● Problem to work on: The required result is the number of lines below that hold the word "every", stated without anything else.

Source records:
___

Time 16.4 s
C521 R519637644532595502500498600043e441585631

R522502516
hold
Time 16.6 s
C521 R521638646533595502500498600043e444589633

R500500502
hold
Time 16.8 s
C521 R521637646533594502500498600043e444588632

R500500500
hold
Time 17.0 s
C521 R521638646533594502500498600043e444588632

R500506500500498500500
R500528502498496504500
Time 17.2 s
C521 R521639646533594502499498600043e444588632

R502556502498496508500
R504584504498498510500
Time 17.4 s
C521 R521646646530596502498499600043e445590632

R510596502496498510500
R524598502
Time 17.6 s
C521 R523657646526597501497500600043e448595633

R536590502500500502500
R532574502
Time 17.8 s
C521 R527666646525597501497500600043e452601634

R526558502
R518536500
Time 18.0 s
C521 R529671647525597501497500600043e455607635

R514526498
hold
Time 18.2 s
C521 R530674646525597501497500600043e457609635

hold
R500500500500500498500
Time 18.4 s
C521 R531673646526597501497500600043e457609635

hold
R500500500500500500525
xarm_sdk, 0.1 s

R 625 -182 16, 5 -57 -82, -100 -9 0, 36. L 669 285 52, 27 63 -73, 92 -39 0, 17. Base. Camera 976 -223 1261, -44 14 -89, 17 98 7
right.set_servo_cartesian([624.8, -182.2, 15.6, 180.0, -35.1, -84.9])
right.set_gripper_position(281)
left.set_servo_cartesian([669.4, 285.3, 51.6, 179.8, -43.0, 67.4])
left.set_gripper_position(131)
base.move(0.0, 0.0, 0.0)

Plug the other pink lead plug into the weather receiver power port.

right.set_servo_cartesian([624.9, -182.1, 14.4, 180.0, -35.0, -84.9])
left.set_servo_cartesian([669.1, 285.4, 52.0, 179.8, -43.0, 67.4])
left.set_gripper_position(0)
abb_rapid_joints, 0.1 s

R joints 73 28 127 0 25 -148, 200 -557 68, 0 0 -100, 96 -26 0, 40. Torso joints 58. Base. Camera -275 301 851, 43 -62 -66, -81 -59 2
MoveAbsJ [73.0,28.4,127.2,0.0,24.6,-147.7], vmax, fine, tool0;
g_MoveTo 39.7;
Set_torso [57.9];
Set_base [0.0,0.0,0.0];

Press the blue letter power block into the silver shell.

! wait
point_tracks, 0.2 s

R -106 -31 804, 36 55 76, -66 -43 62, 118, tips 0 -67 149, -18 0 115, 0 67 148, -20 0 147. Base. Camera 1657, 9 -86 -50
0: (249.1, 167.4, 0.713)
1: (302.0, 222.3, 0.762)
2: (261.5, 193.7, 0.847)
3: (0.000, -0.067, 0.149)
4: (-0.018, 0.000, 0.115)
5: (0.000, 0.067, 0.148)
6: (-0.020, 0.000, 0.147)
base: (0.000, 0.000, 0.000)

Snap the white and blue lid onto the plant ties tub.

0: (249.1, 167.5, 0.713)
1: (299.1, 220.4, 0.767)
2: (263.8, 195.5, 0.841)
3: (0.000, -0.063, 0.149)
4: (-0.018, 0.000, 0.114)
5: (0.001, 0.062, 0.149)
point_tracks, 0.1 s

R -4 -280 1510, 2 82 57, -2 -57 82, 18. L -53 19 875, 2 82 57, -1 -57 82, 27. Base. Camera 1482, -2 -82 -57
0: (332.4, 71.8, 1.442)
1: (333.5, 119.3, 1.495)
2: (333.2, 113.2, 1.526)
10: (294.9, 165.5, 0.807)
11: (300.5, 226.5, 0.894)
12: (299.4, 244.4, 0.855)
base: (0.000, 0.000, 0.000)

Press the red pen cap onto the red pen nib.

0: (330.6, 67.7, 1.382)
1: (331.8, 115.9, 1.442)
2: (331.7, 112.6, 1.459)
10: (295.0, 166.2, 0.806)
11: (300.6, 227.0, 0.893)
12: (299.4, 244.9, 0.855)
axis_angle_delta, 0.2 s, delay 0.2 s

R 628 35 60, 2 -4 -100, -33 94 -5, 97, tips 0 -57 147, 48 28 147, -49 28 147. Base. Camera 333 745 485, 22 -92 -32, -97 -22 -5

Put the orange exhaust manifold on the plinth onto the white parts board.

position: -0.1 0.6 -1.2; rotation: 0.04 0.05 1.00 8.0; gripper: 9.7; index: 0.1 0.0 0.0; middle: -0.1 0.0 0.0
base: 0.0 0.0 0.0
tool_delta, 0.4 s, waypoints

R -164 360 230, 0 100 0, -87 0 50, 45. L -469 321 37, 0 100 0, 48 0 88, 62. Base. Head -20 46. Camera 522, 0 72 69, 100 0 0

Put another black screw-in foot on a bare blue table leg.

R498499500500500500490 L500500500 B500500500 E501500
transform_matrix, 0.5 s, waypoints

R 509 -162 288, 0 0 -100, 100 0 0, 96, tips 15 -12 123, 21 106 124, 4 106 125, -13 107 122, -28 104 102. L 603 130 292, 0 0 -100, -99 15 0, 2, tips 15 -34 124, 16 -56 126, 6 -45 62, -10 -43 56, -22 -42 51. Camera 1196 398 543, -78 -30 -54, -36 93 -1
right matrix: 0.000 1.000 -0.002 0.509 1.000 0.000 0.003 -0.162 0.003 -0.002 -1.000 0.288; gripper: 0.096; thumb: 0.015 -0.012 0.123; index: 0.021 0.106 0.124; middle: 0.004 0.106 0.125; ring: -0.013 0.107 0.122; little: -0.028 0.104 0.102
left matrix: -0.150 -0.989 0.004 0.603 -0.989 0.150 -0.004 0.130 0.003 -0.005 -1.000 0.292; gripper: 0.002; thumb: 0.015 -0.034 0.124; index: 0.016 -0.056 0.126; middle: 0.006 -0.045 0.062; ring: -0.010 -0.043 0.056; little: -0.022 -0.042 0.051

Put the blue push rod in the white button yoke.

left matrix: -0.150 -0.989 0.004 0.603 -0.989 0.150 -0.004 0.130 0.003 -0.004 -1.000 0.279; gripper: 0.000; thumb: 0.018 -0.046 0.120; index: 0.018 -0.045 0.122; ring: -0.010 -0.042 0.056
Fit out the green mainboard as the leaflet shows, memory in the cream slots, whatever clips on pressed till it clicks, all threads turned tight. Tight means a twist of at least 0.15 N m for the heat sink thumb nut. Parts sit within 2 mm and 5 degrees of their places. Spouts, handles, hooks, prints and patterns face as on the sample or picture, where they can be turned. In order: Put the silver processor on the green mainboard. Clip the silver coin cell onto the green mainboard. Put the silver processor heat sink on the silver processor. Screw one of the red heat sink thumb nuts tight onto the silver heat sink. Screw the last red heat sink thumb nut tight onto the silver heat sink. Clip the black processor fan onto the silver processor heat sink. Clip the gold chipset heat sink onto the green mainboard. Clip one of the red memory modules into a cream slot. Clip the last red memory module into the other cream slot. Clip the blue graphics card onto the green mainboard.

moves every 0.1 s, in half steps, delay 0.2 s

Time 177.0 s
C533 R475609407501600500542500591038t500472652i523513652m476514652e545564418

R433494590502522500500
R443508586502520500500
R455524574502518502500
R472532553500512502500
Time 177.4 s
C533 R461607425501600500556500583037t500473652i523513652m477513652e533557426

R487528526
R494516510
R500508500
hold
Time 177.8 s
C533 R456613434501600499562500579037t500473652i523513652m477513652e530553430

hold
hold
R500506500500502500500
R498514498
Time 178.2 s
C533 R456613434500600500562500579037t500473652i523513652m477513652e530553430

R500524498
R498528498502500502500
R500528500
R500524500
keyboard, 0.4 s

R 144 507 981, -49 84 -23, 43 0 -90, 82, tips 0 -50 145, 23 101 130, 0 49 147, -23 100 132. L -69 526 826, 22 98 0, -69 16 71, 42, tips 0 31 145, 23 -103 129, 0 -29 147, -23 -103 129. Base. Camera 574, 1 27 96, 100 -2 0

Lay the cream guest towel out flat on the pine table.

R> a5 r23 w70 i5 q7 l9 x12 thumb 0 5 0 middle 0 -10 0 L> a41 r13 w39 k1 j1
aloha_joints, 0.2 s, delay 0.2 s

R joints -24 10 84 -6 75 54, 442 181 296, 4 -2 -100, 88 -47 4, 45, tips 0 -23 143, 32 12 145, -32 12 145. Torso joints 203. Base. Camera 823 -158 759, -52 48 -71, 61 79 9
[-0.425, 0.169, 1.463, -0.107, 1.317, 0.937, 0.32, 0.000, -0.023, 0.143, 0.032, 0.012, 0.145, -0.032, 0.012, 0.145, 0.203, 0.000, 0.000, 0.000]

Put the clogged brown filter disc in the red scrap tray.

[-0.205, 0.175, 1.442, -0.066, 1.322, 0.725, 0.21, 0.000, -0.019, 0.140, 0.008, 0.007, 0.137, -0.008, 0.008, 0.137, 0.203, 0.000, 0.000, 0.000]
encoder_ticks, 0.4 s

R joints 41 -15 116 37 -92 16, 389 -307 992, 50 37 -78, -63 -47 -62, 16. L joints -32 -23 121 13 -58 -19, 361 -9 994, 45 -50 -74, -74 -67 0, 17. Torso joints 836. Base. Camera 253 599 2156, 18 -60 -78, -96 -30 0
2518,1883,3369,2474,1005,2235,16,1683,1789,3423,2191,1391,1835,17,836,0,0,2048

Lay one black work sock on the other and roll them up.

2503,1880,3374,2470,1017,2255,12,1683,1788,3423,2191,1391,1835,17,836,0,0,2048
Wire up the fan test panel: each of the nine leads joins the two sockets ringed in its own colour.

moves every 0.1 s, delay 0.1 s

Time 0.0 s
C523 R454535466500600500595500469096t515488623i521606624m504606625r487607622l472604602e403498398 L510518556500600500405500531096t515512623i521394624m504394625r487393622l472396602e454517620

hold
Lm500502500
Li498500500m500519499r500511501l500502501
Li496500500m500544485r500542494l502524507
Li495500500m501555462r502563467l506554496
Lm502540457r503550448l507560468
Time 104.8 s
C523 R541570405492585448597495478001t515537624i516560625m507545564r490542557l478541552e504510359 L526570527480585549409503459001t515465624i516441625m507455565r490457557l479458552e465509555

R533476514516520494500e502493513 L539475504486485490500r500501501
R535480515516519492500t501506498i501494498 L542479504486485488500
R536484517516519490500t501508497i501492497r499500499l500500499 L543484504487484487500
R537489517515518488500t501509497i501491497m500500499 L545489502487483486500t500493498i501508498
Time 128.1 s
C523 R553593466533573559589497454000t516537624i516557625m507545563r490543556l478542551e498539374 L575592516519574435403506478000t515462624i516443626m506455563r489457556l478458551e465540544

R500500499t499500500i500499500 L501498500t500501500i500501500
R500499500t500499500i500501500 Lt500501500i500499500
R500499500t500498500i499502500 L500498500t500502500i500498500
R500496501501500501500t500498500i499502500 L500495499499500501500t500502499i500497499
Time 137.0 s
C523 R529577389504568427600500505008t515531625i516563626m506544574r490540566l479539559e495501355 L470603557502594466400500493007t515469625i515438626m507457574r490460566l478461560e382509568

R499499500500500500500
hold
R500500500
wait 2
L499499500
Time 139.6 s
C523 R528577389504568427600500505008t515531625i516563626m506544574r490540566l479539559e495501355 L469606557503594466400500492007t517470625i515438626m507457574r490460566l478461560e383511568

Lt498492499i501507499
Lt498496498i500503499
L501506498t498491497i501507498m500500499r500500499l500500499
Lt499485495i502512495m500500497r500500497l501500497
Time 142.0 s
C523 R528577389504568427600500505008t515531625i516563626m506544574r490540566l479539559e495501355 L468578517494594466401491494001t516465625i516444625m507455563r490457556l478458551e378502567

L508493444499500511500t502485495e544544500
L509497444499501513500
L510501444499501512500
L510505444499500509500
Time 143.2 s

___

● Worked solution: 2